The discussion kind of took off from there.
Posted 23:12 UTC
DXing.com's Newsroom has news from Dr. Adrian Peterson that there will be two special broadcasts from Adventist World Radio on July 2nd and 9th on the occasion of the Seventh Day Adventist Church's worldwide convention in Toronto. The broadcasts will be via WHRI on 6040 kHz at 1200 UTC.
Posted 22:54 UTC
Radio Free Asia has a page on how to construct a Shortwave Interference Reducing Antenna using objects you probably already have in your home! (Gee, I wonder why they'd be interested in that....)
Posted 00:09 UTC
Our friend and now (again!) NASWA columnist John Figliozzi has taken the dead trees version of his programming database, The Worldwide Shortwave Listeners Guide, away from Radio Shack and published the new 2000-2001 edition himself.

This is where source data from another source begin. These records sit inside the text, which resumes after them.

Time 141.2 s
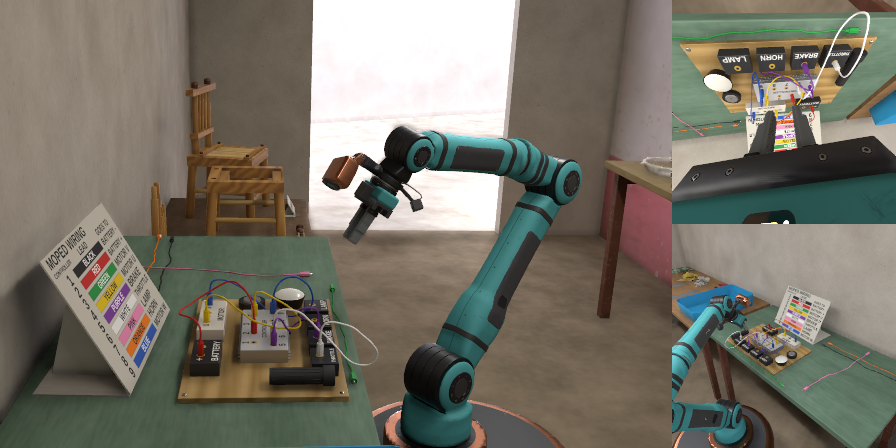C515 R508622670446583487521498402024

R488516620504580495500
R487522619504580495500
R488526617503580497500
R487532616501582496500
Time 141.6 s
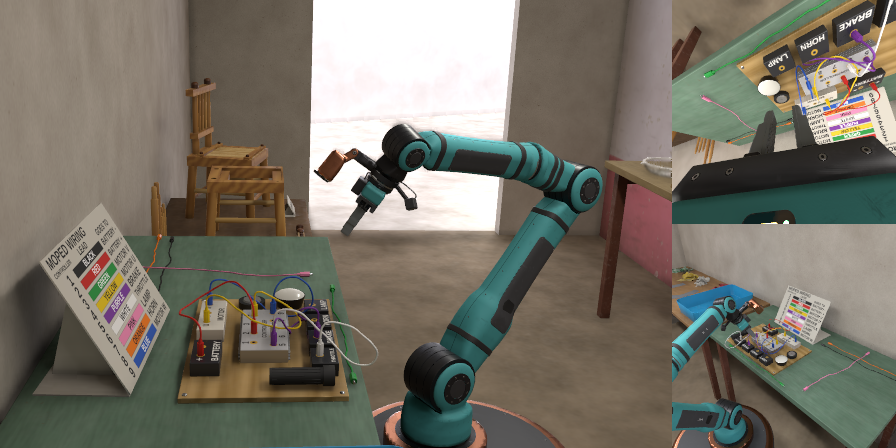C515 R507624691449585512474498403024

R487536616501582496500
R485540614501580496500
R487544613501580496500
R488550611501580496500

He's still got the same printer, so it'll look just like the one you used to be able to get at the Shack, but it'll actually have up-to-date information. The book's web page contains instructions on where to order your copy. Go buy a copy. Go buy two, in fact.

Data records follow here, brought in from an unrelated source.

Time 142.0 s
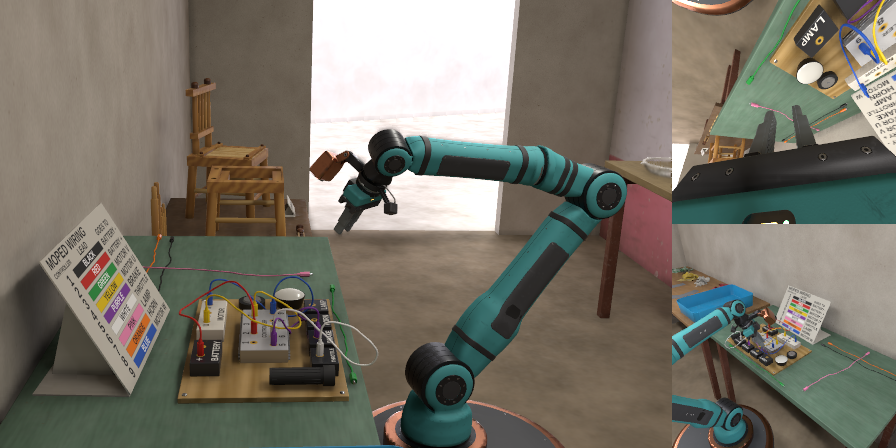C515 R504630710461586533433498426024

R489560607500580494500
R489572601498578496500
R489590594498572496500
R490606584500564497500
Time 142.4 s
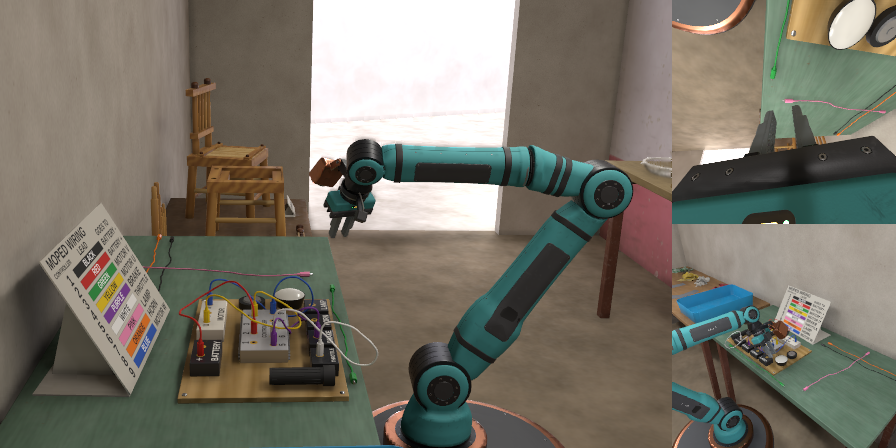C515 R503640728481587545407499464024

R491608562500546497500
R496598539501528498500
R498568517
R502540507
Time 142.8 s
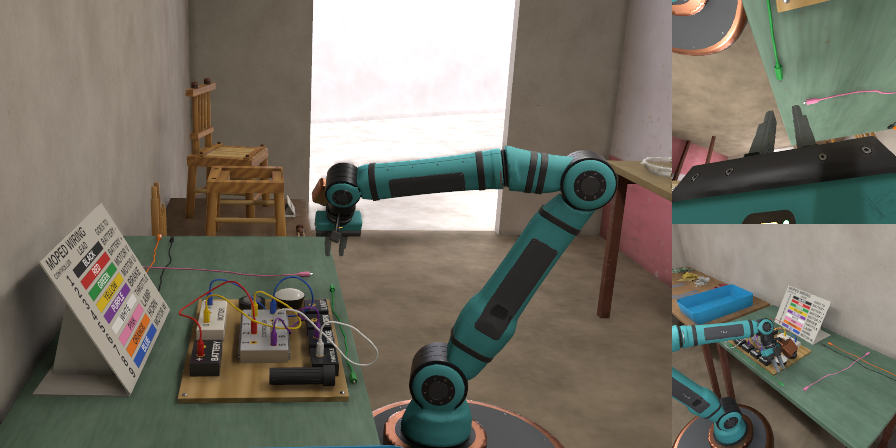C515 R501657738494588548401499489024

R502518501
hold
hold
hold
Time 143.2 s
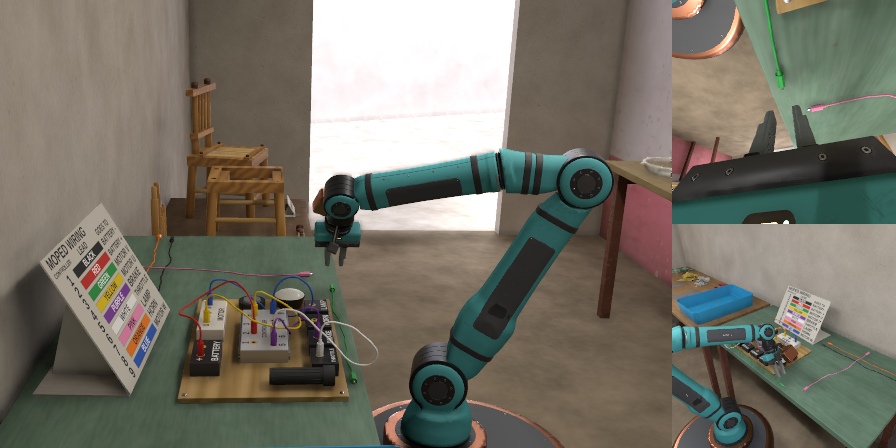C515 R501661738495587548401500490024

Of course, the electronic version, The WWW Shortwave Listeners Guide, remains here on NASWeb as well.
Posted 08:58 UTC
Last weekend on Communications World on VOA, Kim Andrew Elliott reported on his trip to Canada to attend the Challenges conference, which is kind of a talking shop for international broadcasters. At the conference Kim presented a paper on international broadcasting and the Internet, and has made the paper available on the CW web site as a PDF file. It's an interesting read. He makes the point, among others, that the net is primarily a text medium, and proposes that it may continue to be so, flying in the face of the Conventional Wisdom (a different kind of "CW") of the all-singing all-dancing broadband future.
Posted 07:56 UTC
Looks like there was another fadeout this morning. I was listening to the BBC on 9515 via Sackville around 1300 with no problem, but when I tried to tune in again at 1555, there was nothing there. Or, for that matter, anywhere else. No WWV on 10, 15, or 20 MHz. Conditions started to return to normal by about 1605; BBC 9515 was back by then. IPS Space Services has a nice blinking red graphic that reads "fadeout" on its current weather page, and their Real Time SWF Coverage Map shows the extent of the fadeout. And look! It's pretty much centered on eastern North America, where I sit.
Posted 17:28 UTC
Hans Johnson in a Cumbre DX Special and Lou Josephs on the swprograms mailing list have mentioned a major solar flare from yesterday (that resulted in shortwave signals completely disappearing in some places for a few hours) that will affect shortwave in the next few days, particularly Thursday and Friday. IPS Space Services in Australia says that shortwave fadeouts are possible on those days. Their current conditions page describes likely "significant geomagnetic storm levels and ionospheric depressions" tomorrow. NOAA is predicting a 40% chance of active conditions, and 25% chance of a major storm.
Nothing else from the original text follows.